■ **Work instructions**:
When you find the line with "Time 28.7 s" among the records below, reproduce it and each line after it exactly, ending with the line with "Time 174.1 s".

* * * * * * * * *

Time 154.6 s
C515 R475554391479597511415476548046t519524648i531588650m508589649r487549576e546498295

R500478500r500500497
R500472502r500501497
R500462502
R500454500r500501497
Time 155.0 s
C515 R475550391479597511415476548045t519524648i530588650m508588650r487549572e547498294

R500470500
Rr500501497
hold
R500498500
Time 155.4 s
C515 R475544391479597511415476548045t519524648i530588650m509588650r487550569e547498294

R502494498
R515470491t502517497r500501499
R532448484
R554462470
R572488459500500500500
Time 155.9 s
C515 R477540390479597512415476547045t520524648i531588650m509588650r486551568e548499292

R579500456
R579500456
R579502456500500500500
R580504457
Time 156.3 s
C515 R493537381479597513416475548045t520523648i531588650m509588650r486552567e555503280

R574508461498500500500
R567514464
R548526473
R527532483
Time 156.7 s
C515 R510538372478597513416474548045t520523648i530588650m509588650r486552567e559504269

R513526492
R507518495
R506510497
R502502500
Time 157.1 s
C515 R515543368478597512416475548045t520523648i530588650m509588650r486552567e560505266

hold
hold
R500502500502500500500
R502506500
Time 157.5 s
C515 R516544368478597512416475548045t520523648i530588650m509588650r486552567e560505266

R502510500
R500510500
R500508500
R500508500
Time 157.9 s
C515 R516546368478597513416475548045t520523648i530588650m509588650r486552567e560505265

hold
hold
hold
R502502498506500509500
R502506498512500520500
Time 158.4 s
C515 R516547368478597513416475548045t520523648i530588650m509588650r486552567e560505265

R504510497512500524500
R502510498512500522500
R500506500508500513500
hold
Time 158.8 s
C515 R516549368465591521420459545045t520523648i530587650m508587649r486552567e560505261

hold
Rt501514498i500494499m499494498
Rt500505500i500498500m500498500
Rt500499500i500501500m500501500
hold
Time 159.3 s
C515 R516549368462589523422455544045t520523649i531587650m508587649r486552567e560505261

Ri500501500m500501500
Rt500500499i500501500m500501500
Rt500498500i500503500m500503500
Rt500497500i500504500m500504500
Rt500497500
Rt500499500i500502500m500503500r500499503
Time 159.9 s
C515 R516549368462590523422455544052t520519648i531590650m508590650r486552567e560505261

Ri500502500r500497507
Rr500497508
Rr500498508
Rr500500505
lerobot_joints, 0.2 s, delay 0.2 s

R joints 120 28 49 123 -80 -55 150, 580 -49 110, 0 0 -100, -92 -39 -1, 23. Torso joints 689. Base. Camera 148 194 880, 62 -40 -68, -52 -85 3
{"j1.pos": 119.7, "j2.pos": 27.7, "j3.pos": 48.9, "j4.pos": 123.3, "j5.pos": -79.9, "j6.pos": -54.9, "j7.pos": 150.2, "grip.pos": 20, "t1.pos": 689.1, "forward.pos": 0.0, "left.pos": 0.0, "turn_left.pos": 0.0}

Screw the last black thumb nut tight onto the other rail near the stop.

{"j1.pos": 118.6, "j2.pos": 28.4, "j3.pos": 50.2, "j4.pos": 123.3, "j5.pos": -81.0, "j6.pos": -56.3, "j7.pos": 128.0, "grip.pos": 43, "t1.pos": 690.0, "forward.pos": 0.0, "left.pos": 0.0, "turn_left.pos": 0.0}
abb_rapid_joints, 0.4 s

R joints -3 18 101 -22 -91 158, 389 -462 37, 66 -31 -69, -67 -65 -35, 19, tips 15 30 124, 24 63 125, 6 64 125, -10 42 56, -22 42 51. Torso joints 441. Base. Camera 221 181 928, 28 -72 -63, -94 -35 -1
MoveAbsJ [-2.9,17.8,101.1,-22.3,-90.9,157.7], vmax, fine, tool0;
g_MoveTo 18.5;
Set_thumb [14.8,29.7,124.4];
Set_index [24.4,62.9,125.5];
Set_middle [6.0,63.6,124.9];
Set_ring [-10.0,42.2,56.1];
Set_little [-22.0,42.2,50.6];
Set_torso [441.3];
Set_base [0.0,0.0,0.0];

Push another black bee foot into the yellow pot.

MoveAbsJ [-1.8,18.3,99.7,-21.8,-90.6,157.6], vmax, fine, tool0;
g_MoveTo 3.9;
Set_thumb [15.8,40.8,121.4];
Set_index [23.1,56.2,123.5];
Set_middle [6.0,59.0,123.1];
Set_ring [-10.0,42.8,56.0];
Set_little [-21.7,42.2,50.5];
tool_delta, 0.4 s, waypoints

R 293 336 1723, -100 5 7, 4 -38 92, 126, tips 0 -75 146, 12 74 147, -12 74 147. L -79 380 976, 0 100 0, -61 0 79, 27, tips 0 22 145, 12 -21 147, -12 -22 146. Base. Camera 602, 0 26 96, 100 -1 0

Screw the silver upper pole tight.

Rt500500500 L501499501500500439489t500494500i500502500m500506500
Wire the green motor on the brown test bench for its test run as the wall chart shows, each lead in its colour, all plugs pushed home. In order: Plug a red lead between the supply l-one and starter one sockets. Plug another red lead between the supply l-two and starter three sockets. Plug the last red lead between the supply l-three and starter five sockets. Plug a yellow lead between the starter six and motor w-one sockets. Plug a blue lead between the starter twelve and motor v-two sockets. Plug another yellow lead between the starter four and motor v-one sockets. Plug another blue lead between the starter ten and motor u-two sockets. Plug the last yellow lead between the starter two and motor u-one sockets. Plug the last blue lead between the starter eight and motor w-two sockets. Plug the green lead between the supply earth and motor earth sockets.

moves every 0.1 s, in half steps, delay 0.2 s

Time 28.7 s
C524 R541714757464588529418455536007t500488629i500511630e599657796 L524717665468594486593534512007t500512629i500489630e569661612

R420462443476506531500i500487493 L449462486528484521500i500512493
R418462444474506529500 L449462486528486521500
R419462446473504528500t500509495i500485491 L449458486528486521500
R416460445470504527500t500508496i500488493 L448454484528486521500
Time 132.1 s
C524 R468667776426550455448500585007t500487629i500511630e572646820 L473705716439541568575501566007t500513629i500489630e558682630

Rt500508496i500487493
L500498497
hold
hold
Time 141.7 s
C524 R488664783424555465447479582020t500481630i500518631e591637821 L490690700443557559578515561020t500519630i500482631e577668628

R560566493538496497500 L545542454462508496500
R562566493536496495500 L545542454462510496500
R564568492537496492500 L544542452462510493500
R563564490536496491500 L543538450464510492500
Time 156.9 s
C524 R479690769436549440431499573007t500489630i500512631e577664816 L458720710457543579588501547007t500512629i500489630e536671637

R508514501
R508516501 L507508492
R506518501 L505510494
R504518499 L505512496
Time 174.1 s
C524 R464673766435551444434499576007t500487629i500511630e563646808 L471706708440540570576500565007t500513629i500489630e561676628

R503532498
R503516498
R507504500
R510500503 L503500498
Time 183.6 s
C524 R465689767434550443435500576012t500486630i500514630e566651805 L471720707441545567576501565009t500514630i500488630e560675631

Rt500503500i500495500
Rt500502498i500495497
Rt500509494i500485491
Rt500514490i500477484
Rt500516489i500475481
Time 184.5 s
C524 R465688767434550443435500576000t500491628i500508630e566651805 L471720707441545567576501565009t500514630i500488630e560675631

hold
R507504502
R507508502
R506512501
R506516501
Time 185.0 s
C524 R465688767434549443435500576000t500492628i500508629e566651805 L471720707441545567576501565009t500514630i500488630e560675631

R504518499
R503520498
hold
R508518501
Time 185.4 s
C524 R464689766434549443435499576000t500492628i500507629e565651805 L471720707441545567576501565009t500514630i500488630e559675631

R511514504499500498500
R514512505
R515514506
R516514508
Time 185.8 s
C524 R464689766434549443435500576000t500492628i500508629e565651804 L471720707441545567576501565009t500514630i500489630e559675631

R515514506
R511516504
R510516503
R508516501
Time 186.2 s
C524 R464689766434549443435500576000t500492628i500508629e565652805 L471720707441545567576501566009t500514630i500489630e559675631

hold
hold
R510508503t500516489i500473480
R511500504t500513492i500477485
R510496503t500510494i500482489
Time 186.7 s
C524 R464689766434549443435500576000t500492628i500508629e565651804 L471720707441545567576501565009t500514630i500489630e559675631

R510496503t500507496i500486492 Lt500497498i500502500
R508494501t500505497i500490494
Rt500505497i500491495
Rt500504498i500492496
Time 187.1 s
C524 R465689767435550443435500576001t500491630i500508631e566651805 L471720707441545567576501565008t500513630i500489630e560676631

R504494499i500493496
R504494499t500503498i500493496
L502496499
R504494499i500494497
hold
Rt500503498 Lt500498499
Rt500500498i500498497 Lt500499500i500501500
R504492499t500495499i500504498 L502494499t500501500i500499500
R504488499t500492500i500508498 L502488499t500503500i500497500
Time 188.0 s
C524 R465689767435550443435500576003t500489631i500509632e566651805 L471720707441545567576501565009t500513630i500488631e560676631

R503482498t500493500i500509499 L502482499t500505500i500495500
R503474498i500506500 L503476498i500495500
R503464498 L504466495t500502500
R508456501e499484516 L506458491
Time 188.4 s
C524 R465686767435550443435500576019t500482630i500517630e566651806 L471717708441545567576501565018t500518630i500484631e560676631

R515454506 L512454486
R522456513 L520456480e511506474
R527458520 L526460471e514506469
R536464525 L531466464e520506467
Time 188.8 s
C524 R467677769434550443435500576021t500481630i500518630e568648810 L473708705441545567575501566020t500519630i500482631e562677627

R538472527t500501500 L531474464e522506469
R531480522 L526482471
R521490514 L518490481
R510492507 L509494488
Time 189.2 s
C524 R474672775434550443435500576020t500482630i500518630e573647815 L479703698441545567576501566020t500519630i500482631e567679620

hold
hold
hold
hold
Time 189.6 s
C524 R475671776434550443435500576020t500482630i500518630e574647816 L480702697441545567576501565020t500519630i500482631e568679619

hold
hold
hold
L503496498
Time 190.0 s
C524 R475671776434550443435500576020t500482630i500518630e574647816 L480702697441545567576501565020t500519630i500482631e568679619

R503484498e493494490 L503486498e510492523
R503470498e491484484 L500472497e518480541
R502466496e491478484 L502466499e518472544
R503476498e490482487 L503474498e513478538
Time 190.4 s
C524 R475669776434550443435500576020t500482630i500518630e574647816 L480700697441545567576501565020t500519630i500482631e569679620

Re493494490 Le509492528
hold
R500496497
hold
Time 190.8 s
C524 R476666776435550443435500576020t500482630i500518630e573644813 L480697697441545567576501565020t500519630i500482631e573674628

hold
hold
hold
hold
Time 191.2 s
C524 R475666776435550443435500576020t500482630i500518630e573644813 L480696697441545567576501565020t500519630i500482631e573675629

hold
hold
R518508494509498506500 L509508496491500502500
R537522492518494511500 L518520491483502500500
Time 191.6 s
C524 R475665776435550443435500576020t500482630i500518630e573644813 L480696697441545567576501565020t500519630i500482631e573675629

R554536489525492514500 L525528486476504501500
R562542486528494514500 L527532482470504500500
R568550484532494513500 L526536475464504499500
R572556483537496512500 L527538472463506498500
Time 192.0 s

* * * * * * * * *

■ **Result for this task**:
Time 28.7 s
C524 R541714757464588529418455536007t500488629i500511630e599657796 L524717665468594486593534512007t500512629i500489630e569661612

R420462443476506531500i500487493 L449462486528484521500i500512493
R418462444474506529500 L449462486528486521500
R419462446473504528500t500509495i500485491 L449458486528486521500
R416460445470504527500t500508496i500488493 L448454484528486521500
Time 132.1 s
C524 R468667776426550455448500585007t500487629i500511630e572646820 L473705716439541568575501566007t500513629i500489630e558682630

Rt500508496i500487493
L500498497
hold
hold
Time 141.7 s
C524 R488664783424555465447479582020t500481630i500518631e591637821 L490690700443557559578515561020t500519630i500482631e577668628

R560566493538496497500 L545542454462508496500
R562566493536496495500 L545542454462510496500
R564568492537496492500 L544542452462510493500
R563564490536496491500 L543538450464510492500
Time 156.9 s
C524 R479690769436549440431499573007t500489630i500512631e577664816 L458720710457543579588501547007t500512629i500489630e536671637

R508514501
R508516501 L507508492
R506518501 L505510494
R504518499 L505512496
Time 174.1 s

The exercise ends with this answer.